The Factory, now estimated to cost £186m, is a stone’s throw from the Bridgewater Hall, where last week, Mayor of Manchester Andy Burnham stood ashen-faced following news that the government had denied his final plea for just £65m to ease the blow of an imminent Tier 3 lockdown for the city. In an often abstract numbers game, these squabbles have provided much-needed perspective.

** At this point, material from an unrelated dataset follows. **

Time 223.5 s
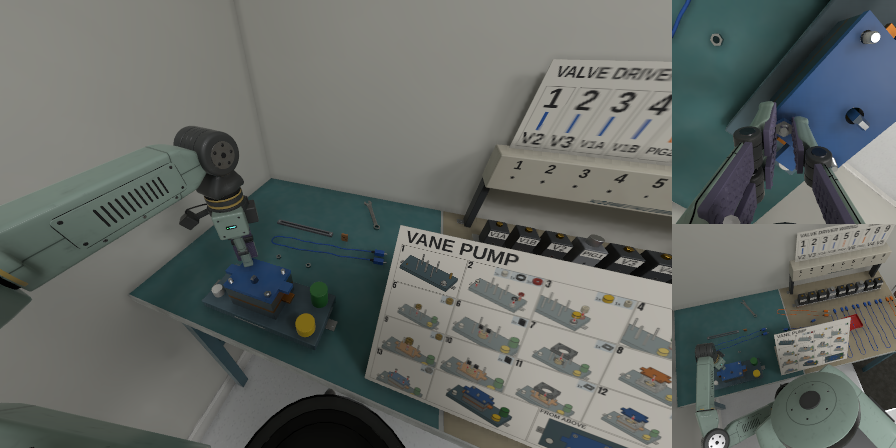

But with Co-op Live, it isn’t simply a question of creating one expensive venue too many. Culture Minister Oliver Dowden pulled the wool over many detractors’ eyes when he announced the Culture Recovery Fund, £1.57bn of funding for arts organisations affected by Covid-19, the largest single package given to the arts by any British government in history. Dowden’s handout relies too heavily on a trickle-down structure. It imagines that, if you give money to institutions, it will eventually benefit the (largely freelance) workforce. Although the results are gradually coming to fruition, there are few protections to make sure this money gets to those most in need: the people who make the music come to life.

And it is people, more than places, that we should be investing in. It’s the musicians, yes, but it’s also the composers, the technicians, the roadies, lighting, sound and stage management, often in already precarious freelance careers, now destroyed by the pandemic. And it’s the small venues with interesting histories where the next generation of Manchester acts might flourish that deserve our support.

If Styles wants a backing band for his opening Co-op Live gig, he might be wise to direct his investment more laterally.